A query to a crime database for an area in mid-Miami Beach was performed. FIG. 2 shows the sample query to a crime database, which resulted in a set of incidents as shown in the map in FIG. 3 and the tabular output in FIG. 4.

Example 2

The mid-Miami Beach area of Example 1 did not have homicide reports during the sampling period. In order to see homicide reports, which can be considered with a higher weight than battery, a query was performed for an area further west. FIG. 5 shows the sample homicide query to a crime database, which resulted in a set of incidents as shown in the map in FIG. 6 and the tabular output in FIG. 7.

Example 3

The importance of querying for only specific types of crime (and weighting them) was demonstrated by performing a query that did not restrict by crime type, which gave results that were mostly crimes that have no bearing on a prospective traveler. FIG. 8 shows an image of the sample query to a crime database (not restricting for crime type), which resulted in a set of incidents as shown in the map in FIG. 9 and the tabular output in FIG. 10.

Example 4

Co-optimization of time and crime avoidance was performed for routing from a starting location to a destination. FIG. 11 shows a map with a route optimizing travel time. This route traverses segments where relevant crimes have occurred during the sampling period (i.e., it does not take into account crime avoidance). FIG. 12 shows the route produced by systems and methods of the subject invention, co-optimizing time and crime avoidance; it can be seen that the route is different from that in FIG. 11, but it avoids the crimes shown with the pins along Collins Avenue (the same road as the destination marked with the flag near the bottom of the map, the crime pins being north of the destination).

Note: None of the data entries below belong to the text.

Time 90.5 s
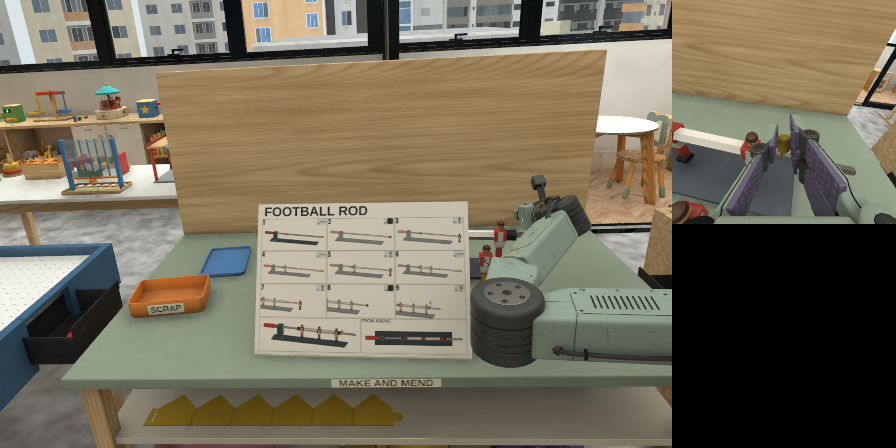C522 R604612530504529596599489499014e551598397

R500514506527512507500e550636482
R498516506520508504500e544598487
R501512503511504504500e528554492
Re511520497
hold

FIG. 13 shows that different transportation modalities can be selected. The route may be different depending on the transportation modality because different crime types may be weighted differently (e.g., pick-pocket crimes may be weighed less if the transportation modality is a car).

It should be understood that the examples and embodiments described herein are for illustrative purposes only and that various modifications or changes in light thereof will be suggested to persons skilled in the art and are to be included within the spirit and purview of this application.

All patents, patent applications, provisional applications, and publications referred to or cited herein are incorporated by reference in their entirety, including all figures and tables, to the extent they are not inconsistent with the explicit teachings of this specification.